Ganz anders dürfte das Stimmungsbild bei Kevin Warsh sein. Der neue Fed-Chef ist erst seit Mai im Amt und steht vor einer gewaltigen Aufgabe. Bei seinem Antritt versprach er, die nach wie vor hohe Inflation in den USA wieder an die Zielmarke von zwei Prozent anzunähern. Andererseits kühlte sich der Arbeitsmarkt zuletzt ab. Und dann ist da noch US-Präsident Donald Trump, der sinkende Leitzinsen erwartet.
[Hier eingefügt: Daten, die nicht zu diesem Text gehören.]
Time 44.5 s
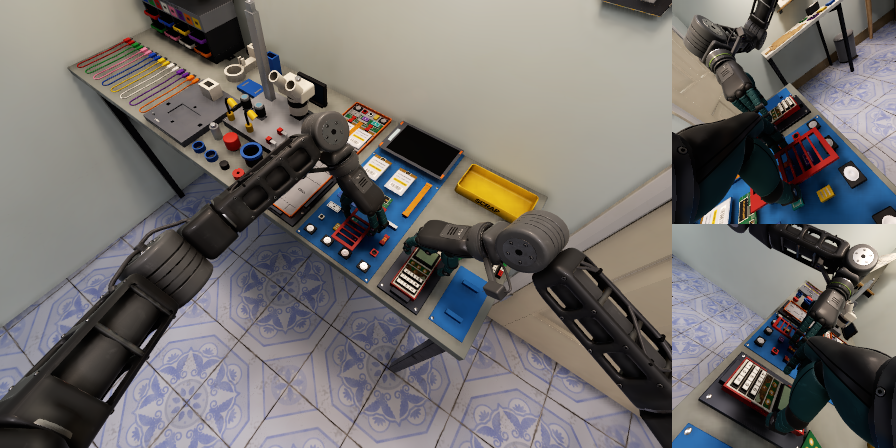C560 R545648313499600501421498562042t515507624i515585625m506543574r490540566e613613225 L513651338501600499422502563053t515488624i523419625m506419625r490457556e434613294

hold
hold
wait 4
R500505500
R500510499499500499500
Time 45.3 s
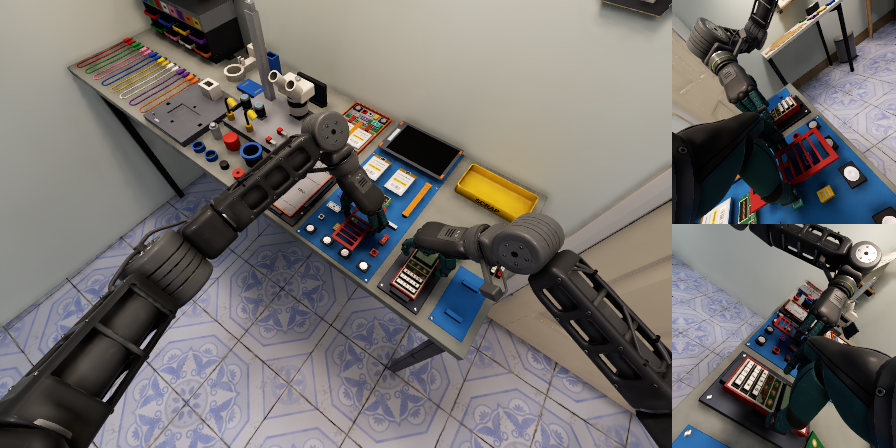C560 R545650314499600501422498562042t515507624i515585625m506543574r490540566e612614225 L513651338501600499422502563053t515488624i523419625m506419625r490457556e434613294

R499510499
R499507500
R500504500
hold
Bislang war Warsh aber überraschend still, ob seiner geldpolitischen Vorstellungen.
“Kurzfristige Konsolidierung bei Bitcoin”
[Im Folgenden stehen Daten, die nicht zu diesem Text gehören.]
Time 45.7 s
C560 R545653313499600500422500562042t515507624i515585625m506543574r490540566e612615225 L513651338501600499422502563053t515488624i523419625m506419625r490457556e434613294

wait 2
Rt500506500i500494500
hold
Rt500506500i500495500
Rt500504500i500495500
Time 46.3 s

Doch gerade dieses Szenario könnte der Rallye Steine in den Weg legen, meint James Butterfill, Head of Research beim Krypto-Vermögensverwalter CoinShares gegenüber BTC-ECHO. Jackson Hole dürfte für ihn zum unmittelbaren Test werden, in dem Bitcoin die Chance hat, die Nachhaltigkeit der Rallye zu bestätigen.
Um diesen Test zu bestehen, bräuchte die Kryptowährung aber die Unterstützung der Fed – und das in Form von Zinssenkungen. Blieben diese aus, könnte es am Krypto-Markt erste Gewinnmitnahmen auslösen. “Wir rechnen kurzfristig mit einer Konsolidierung”, so die Einschätzung Butterfills, denn der Bereich um die 80.000 US-Dollar erweise sich aktuell als hartnäckiger Widerstand.
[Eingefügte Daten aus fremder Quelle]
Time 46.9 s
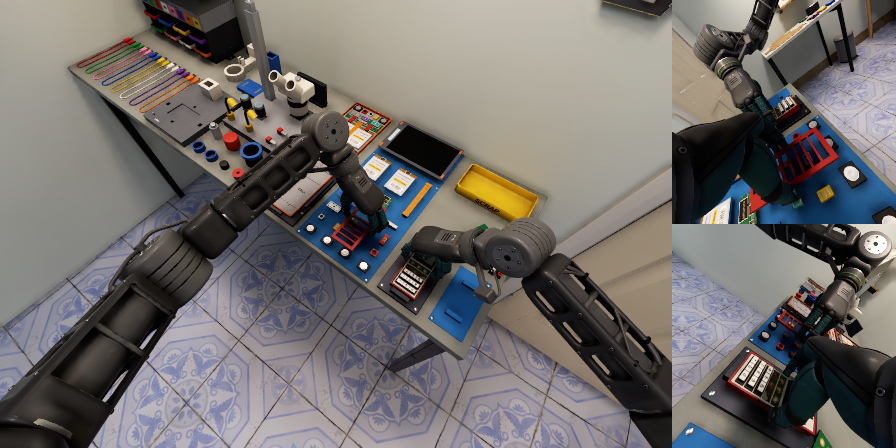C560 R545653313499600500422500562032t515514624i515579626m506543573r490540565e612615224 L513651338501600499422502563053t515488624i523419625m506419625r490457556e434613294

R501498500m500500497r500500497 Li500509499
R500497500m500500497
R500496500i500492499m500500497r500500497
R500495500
Hoffnung macht ihm hingegen die Nachfrage nach Bitcoin. Zuletzt hatten Analysten der Kryptowährungen einen “fehlenden Kaufdruck” auf großen Spot-Märkten wie Binance attestiert. Für Butterfill sei das aber kein Grund zur Sorge. Die Antreiber der Rallye fänden sich nicht auf Krypto-Börsen, sondern an der Wall Street, bei den institutionellen Investoren. Und die Nachfrage hier bleibt weiterhin hoch.
Die Bitcoin-Spot ETFs verzeichneten diese Woche allein wieder Zuflüsse in Höhe von 1,13 Milliarden US-Dollar. Auch die Daten von CoinShares bestätigen das. “Der Großteil der Käufer ist institutionell und kommt über ETPs und OTC-Kanäle in den Markt”, so Butterfills Analyse. Neben Bitcoin und Ethereum, liege das Interesse der Anleger auch bei Altcoins wie XRP, Solana und Hyperliquid.
“Dann sind 100.000 US-Dollar möglich”
Um tatsächlich das Ende des Bärenmarktes zu bestätigen, wäre wohl erst ein Sprung Bitcoins über die Marke der 100.000 US-Dollar nötig. Dass das in diesem Jahr noch passiert, hält Butterfill für “möglich, aber anspruchsvoll”. Bitcoin müsste im Grunde den gesamten Verlust des aktuellen Handelsjahres wettmachen.
Um überhaupt die Chance darauf zu haben, müssten für den Head of Research drei Dinge passieren: Die Fed müsste deutlich machen, dass der Straffungszyklus der Leitzinsen beendet ist oder Zinssenkungen signalisieren. Die Nachfrage nach Krypto-ETPs müsste weiterhin wöchentlich nahe der Milliardenmarke bleiben. Und nicht zuletzt wären auch größere Marktteilnehmer in der Pflicht, wieder mehr zu akkumulieren. Zeit dafür hätte der Krypto-Markt bis zum Herbst, sagt der CoinShares-Analyst. Ein doch ambitioniertes Zeitfenster.